Bonn: German Development Institute / Deutsches Institut für Entwicklungspolitik (DIE)
Preis: 6 €
The European Investment Bank (EIB) not only is the bank of the European Union (EU), it also is the world’s largest multilateral lender. Hitherto rarely at the centre of public attention, the ongoing negotiations on the next EU budget round, the Multiannual Financial Framework (2021-2027) (MFF), have placed the EIB in the midst of the political struggles over form and function of the European development finance architecture.
In the context of the negotiations on the MFF 2021-2027, the European Commission (EC) proposes to reform the financing of its external action. With the Neighbourhood, Development and International Cooperation Instrument (NDICI), the Commission seeks to overhaul a multi-layered and fragmented external financial architecture and to integrate the eleven existing instruments into one. At the origin of the EC’s proposal lies the desire to develop a flexible, consistent, and simplified system (European Commission 2018). Geopolitical interests and considerations about aid effectiveness and impact are the main drivers behind this reform proposal. The debate centres on the allocation of funds and more importantly on the question of how “to do” development finance in the future. The substantive debate on development effectiveness and impact thereby also morphs into an institutional question, with different stakeholders advancing distinct preferences.

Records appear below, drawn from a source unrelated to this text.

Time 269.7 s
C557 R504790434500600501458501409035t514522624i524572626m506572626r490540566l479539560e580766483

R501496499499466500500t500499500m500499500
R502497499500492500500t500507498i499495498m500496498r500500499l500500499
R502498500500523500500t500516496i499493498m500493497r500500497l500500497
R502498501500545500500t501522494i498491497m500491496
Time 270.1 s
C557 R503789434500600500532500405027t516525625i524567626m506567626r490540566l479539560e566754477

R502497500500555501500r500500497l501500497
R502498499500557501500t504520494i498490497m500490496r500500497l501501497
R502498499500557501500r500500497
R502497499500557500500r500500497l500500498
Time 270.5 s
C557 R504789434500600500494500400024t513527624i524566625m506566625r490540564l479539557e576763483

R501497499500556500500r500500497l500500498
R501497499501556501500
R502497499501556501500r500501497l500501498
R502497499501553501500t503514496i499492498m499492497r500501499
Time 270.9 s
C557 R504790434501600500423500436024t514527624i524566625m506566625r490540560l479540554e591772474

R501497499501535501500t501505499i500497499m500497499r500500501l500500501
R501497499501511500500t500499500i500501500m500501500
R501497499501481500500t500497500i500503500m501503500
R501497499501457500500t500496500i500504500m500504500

Against this backdrop, the paper takes stock of the European development finance landscape and the EIB’s role as part of this landscape. It looks at the interactions between different European development stakeholders and assesses the proposed reform and its potential impact on European development policy. With the EIB at the heart of the European financial architecture, the paper seeks to answer three questions: (1) What is the EIB’s role in the European development landscape and how does it respond to its operational environment? (2) What is the EIB’s institutional relationship with other EU actors. What are the main challenges and points of divergence? (3) What are the competing visions for the future of European development finance and what role will the EIB be able to play in the different scenarios?